Sobre el sistema electoral, creo que la discusión es más compleja. He visto varias personas, sobre todo en espacios de élite y dentro de la derecha, criticando el sistema proporcional que se implementó el 2017. La principal crítica pareciera ser que habría abierto espacio a sectores más extremos y aumentado la polarización (o disminuido la moderación). Sin embargo no veo dónde está esa evidencia. Lo que sabemos sobre la polarización de nuestras élites políticas es que lleva mucho más tiempo que desde la última reforma electoral y esa tendencia no ha aumentado de forma significativa o con una tendencia aún más fuerte. Por otro lado, lo que sí ha aumentado es la distancia entre la élite y la ciudadanía, y eso es lo que muestra la encuesta.

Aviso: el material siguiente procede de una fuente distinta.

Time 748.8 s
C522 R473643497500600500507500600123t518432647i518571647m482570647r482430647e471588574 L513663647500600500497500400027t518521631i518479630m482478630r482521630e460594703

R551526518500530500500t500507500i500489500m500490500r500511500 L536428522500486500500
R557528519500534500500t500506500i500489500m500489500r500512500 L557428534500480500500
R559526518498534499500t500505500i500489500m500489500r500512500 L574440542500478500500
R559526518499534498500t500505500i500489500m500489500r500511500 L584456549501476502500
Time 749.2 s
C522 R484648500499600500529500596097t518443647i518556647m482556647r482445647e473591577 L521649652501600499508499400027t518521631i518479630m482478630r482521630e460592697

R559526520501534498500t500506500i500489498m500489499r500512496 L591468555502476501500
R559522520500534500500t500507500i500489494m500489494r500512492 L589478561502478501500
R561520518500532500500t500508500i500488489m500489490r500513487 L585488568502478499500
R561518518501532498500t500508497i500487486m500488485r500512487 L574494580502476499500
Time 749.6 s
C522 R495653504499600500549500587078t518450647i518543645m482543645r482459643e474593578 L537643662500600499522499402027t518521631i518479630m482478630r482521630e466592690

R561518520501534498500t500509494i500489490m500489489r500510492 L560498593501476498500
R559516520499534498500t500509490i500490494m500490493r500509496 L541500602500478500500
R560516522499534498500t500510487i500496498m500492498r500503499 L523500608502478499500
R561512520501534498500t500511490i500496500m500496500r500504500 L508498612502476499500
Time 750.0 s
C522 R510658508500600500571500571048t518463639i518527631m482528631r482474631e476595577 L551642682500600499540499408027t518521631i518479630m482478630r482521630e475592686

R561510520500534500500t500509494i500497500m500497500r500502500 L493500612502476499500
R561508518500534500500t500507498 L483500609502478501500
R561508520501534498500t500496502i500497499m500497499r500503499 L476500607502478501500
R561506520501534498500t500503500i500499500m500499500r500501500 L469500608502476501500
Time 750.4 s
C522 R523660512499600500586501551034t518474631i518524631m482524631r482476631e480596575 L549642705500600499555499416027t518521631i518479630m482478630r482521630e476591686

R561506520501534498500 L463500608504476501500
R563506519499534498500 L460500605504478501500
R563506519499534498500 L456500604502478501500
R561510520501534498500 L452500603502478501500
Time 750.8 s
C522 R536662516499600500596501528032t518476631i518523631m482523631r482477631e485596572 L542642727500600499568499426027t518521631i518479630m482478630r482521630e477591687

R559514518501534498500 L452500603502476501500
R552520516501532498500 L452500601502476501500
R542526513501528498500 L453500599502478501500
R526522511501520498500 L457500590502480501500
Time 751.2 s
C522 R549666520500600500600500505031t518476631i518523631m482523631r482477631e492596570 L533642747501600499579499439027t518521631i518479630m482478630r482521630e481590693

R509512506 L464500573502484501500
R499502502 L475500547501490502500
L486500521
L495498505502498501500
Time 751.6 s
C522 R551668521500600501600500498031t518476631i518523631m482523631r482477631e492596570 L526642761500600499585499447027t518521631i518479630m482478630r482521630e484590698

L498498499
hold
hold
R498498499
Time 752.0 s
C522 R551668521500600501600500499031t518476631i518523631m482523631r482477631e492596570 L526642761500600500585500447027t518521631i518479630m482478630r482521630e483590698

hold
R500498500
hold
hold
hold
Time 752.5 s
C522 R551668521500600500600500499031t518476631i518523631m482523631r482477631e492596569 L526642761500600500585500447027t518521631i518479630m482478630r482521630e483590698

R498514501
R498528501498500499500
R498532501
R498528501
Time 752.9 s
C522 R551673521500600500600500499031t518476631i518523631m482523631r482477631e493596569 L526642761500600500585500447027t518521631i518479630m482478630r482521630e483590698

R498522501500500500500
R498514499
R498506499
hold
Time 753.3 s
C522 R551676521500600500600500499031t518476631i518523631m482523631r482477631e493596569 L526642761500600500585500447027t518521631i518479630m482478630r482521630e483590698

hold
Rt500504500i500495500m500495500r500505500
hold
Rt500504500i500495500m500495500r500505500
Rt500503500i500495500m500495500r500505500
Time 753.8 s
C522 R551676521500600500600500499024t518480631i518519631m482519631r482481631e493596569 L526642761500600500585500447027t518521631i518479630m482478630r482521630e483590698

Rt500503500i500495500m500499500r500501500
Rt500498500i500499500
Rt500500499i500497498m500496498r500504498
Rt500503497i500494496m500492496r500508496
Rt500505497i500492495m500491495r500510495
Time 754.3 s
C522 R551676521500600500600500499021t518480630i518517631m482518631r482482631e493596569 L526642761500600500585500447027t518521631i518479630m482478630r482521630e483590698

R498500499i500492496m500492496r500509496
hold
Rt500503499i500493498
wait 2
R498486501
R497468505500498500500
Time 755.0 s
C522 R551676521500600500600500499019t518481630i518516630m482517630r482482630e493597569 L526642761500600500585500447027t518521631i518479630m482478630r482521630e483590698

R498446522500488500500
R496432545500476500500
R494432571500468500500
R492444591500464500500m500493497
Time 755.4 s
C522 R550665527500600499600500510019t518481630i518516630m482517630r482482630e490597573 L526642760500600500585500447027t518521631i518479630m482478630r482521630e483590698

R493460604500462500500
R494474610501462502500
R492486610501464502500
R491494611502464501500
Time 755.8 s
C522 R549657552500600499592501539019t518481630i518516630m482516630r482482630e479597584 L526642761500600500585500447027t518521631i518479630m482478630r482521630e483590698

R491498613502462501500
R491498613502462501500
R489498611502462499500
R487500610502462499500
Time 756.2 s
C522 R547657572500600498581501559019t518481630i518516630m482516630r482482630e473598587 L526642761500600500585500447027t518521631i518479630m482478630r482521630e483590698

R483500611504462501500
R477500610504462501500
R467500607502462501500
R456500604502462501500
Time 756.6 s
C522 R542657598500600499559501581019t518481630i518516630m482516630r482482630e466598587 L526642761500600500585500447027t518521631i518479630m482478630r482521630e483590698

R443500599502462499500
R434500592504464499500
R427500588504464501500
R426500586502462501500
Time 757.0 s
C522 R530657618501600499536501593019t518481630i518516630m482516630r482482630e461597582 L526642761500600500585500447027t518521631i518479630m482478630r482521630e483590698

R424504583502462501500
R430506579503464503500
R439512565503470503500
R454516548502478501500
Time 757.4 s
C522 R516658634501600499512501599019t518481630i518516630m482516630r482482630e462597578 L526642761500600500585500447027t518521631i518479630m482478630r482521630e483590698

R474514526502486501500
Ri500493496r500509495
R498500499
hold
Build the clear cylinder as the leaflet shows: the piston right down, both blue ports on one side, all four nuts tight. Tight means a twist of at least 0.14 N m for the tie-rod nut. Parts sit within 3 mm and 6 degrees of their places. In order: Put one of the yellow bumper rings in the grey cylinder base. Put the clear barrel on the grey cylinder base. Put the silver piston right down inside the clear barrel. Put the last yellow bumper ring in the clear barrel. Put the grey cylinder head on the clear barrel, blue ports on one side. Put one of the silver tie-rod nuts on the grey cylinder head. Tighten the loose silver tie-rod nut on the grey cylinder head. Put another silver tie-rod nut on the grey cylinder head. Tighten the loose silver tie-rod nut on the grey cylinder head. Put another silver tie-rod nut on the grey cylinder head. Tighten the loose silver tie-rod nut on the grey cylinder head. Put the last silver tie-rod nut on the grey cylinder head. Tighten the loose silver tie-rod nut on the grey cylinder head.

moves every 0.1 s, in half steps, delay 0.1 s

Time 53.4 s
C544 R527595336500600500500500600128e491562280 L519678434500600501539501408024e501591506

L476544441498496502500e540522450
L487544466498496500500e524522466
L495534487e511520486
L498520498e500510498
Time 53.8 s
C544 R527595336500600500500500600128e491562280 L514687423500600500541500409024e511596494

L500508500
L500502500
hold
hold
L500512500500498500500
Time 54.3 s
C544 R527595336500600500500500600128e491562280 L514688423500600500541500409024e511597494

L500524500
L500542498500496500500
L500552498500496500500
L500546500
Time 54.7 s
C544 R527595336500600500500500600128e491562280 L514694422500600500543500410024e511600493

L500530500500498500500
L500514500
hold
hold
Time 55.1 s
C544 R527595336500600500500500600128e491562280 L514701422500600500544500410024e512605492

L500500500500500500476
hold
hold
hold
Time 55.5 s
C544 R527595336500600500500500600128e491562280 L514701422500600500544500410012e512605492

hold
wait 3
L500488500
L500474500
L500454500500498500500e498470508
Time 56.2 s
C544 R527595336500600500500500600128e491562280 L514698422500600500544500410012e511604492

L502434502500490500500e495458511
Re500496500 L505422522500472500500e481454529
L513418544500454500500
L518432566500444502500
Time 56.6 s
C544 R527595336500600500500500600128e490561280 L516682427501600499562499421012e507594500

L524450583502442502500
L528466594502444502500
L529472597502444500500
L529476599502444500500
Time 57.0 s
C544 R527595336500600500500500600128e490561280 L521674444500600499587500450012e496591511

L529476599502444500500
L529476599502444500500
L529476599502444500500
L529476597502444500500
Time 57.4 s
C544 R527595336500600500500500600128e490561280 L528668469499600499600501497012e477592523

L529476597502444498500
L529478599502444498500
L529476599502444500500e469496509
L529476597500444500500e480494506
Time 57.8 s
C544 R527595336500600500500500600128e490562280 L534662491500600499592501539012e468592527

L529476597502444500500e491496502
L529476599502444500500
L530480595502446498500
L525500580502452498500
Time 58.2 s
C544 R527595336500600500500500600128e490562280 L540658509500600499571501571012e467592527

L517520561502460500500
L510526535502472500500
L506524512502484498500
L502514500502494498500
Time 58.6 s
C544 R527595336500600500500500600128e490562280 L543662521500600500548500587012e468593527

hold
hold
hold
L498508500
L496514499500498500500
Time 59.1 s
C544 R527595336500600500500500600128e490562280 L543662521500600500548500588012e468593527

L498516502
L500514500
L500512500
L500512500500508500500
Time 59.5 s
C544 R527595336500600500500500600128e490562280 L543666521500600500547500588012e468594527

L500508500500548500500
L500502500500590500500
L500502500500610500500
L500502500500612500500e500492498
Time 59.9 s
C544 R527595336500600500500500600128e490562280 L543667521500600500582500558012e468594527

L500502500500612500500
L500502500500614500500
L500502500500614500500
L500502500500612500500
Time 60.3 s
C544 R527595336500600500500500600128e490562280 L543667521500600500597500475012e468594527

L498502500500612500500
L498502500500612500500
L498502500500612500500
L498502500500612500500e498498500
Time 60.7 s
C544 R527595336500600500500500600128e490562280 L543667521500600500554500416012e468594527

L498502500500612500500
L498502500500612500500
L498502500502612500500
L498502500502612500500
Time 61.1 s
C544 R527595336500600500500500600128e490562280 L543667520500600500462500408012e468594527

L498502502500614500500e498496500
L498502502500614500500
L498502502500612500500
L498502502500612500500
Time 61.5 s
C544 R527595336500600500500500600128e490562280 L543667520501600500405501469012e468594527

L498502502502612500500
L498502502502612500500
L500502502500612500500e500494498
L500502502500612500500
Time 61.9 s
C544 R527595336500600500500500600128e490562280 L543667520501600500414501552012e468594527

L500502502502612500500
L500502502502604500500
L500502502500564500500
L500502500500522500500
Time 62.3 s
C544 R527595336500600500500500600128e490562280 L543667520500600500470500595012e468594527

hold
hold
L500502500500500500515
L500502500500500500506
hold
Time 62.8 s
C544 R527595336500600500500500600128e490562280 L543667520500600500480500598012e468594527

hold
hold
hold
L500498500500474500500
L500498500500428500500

Uno de los principales problemas que tenemos es la crisis de expectativas entre lo que la política promete y lo que la política puede entregar. Antes Chile excluía a grandes sectores políticos con un sistema que generaba resultados similares a un sistema mayoritario. Ahora el sistema los incluye, pero nos dimos cuenta que el problema se trasladó al sistema de gobierno, donde la diversidad representada en el Congreso (este es el congreso más diverso desde el retorno a la democracia) choca contra un sistema presidencial que le entrega todo el Ejecutivo a un sector político. Antes la frustración se daba por la exclusión de ciertos sectores en el debate político. Hoy vemos que esa frustración se refiere a la poca posibilidad que tienen todos los sectores políticos para llevar adelante sus agendas.